Editor’s note: Mark Ivey, former manager of ARM’s North Slope of Alaska (NSA) atmospheric observatory and senior engineer at Sandia National Laboratories in New Mexico, provided the following post.
Rob Leland, director of the Sandia Climate Change Security Center, and I hosted DOE Office of Science Director Dr. Asmeret Asefaw Berhe and several of her staff members at the NSA in Utqiaġvik (formerly Barrow), Alaska. They were joined by DOE Arctic Energy Office Director Dr. Erin Whitney and staff from her office, Dr. Brian Benscoter from DOE’s Biological and Environmental Research (BER) program, and representatives from Los Alamos and Oak Ridge national labs. The group was in Utqiaġvik from September 19 to 21, 2023.
Jimmy and Josh Ivanoff, full-time observers at the NSA and residents of Utqiaġvik, provided tours of the NSA facilities. On September 20, Jimmy, Rob, and I provided a morning briefing about ARM at the ARM Duplex, where the NSA site office is located. We had planned a manual balloon launch but had to cancel it because of high winds.
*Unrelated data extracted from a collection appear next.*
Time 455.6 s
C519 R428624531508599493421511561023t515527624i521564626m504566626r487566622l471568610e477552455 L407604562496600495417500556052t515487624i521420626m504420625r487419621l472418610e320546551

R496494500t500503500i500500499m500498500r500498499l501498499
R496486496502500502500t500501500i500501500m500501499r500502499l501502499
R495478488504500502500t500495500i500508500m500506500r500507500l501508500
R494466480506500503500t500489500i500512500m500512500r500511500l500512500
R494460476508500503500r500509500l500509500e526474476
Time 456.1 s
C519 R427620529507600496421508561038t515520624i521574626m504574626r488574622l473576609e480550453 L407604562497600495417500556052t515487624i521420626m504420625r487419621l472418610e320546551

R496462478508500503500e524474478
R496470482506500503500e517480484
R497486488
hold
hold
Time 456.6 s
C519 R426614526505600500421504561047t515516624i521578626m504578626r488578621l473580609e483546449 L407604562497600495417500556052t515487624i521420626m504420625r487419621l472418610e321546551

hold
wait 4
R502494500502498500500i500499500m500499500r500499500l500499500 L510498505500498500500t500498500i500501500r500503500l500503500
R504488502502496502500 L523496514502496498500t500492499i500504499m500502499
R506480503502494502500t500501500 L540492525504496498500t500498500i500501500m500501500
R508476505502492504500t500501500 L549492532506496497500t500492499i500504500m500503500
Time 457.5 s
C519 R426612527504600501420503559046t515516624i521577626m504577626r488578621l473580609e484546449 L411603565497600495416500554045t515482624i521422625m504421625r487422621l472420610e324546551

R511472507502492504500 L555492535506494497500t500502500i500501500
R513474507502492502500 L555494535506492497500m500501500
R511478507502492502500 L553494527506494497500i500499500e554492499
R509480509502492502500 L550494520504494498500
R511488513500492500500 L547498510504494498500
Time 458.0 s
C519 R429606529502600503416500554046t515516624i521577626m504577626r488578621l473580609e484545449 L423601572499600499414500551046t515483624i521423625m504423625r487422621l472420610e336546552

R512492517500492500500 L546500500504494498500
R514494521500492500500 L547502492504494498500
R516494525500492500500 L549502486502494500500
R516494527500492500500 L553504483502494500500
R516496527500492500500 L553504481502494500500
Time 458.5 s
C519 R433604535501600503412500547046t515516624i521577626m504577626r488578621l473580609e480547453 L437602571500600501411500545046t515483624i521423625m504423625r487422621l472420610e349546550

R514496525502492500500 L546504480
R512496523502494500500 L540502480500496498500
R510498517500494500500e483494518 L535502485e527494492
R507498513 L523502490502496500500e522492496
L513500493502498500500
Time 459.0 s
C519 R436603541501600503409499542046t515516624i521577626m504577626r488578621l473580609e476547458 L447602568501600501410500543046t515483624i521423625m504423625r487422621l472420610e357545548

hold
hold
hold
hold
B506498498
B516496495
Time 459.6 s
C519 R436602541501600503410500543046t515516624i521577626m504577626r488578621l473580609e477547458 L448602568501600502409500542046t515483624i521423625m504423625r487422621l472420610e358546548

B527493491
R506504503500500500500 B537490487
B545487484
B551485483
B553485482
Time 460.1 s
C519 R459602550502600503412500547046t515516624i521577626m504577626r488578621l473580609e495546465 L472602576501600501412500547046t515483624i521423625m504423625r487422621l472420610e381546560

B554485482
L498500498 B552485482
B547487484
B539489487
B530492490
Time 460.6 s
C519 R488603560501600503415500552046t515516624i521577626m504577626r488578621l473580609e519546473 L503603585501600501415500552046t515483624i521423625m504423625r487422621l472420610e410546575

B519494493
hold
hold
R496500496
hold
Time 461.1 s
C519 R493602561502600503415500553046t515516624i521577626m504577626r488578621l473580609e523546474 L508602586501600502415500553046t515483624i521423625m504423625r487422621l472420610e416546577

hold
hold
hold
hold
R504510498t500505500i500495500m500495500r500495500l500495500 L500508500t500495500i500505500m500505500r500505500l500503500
We toured ARM radar and lab facilities at the Barrow Arctic Research Center (BARC), talked with a group from the Iḷisaġvik tribal college, and visited the NSA E12 and former Next-Generation Ecosystem Experiments (NGEE) Arctic sites just off Cake Eater Road, just south of the NSA main site and NOAA’s Barrow Atmospheric Baseline Observatory.
Dr. Berhe and her team flew back to Anchorage on September 21 after visiting Utqiaġvik. She commented at the airport and in a follow-up email that she greatly enjoyed her visit to Utqiaġvik and her tours of the ARM and former NGEE locations.